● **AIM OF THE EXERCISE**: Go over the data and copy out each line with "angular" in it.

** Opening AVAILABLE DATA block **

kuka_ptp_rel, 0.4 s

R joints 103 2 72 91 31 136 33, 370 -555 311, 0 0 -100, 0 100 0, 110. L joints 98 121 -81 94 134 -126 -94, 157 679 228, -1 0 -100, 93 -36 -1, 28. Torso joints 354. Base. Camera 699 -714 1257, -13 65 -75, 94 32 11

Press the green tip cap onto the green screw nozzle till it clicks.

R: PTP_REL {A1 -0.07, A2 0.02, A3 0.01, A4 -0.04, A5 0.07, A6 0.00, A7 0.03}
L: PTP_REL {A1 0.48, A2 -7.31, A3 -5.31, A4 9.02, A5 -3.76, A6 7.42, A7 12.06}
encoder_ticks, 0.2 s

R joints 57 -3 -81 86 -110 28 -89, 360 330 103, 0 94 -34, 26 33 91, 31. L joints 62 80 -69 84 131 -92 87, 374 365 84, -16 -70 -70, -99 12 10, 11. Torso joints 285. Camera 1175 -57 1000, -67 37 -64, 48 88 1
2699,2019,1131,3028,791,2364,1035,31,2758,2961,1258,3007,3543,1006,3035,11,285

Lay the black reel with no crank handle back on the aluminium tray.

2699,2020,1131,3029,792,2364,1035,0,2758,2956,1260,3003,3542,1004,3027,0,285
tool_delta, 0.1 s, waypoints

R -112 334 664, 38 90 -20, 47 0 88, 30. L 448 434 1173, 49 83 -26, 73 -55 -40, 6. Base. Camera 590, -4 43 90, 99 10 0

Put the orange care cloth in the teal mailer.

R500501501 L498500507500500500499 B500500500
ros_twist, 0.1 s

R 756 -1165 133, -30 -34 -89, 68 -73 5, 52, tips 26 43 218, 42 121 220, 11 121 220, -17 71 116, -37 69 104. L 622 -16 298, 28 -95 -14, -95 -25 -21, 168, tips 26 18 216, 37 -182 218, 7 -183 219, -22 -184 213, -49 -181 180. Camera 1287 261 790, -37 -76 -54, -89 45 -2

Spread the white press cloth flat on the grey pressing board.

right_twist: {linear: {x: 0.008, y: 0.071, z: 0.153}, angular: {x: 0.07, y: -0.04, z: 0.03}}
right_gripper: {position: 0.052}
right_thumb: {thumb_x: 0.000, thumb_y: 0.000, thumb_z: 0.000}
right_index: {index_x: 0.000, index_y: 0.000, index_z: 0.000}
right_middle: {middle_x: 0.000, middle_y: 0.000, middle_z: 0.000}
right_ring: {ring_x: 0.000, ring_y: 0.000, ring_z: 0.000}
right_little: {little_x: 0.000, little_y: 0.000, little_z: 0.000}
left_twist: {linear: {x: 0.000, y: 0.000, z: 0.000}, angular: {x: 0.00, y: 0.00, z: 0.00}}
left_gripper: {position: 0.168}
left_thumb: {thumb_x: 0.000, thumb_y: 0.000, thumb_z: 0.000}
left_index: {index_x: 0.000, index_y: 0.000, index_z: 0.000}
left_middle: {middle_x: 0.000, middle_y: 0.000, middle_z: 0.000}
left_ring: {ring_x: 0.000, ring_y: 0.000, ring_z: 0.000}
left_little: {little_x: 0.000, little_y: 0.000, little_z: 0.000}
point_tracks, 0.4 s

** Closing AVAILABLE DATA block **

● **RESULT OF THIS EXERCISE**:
right_twist: {linear: {x: 0.008, y: 0.071, z: 0.153}, angular: {x: 0.07, y: -0.04, z: 0.03}}
left_twist: {linear: {x: 0.000, y: 0.000, z: 0.000}, angular: {x: 0.00, y: 0.00, z: 0.00}}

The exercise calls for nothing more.